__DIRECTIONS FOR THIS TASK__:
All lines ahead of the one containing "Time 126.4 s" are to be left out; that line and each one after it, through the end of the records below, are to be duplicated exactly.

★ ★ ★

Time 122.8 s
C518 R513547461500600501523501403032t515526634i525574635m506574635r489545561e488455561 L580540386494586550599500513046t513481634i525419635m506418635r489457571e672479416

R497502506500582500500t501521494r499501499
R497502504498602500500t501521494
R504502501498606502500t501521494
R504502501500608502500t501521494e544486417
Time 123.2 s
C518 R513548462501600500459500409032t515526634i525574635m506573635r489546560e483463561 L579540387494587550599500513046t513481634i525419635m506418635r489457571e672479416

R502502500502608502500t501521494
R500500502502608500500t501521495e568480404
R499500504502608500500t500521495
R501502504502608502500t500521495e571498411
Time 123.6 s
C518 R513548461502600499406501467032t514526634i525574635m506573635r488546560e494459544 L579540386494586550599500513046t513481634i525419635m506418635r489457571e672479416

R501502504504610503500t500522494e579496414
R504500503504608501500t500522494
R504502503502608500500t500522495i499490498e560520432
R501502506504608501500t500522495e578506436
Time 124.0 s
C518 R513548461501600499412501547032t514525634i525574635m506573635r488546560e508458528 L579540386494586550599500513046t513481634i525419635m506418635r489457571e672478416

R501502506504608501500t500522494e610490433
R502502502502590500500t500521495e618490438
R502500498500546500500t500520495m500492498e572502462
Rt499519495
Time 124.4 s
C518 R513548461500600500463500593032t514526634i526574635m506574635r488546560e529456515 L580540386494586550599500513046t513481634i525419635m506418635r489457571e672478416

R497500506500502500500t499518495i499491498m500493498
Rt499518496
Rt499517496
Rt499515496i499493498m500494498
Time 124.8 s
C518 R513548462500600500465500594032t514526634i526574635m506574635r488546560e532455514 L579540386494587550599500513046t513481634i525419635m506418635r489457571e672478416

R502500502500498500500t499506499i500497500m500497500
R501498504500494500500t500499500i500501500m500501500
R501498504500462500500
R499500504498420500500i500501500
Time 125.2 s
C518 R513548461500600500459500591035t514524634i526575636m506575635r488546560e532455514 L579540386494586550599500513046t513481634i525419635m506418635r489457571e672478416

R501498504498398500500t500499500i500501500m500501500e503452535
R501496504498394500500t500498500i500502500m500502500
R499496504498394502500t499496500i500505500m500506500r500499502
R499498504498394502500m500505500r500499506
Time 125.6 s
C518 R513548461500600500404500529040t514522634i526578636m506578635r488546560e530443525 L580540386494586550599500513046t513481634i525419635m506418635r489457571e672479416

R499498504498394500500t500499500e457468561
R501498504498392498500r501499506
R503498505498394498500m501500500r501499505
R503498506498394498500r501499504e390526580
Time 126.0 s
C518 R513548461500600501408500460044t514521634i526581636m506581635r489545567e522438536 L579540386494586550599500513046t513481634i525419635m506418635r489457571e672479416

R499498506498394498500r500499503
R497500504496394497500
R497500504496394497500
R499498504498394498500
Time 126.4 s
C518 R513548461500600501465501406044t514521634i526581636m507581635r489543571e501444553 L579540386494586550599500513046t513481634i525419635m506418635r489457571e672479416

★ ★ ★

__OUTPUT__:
Time 126.4 s
C518 R513548461500600501465501406044t514521634i526581636m507581635r489543571e501444553 L579540386494586550599500513046t513481634i525419635m506418635r489457571e672479416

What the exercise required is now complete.